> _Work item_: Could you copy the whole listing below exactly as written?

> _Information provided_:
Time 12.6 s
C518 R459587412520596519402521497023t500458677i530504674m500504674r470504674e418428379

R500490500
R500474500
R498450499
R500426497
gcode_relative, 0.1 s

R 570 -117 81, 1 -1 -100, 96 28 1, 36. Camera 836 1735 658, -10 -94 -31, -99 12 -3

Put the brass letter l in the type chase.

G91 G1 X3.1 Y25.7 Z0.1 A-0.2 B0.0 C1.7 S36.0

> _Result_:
Time 12.6 s
C518 R459587412520596519402521497023t500458677i530504674m500504674r470504674e418428379

R500490500
R500474500
R498450499
R500426497
gcode_relative, 0.1 s

R 570 -117 81, 1 -1 -100, 96 28 1, 36. Camera 836 1735 658, -10 -94 -31, -99 12 -3

Put the brass letter l in the type chase.

G91 G1 X3.1 Y25.7 Z0.1 A-0.2 B0.0 C1.7 S36.0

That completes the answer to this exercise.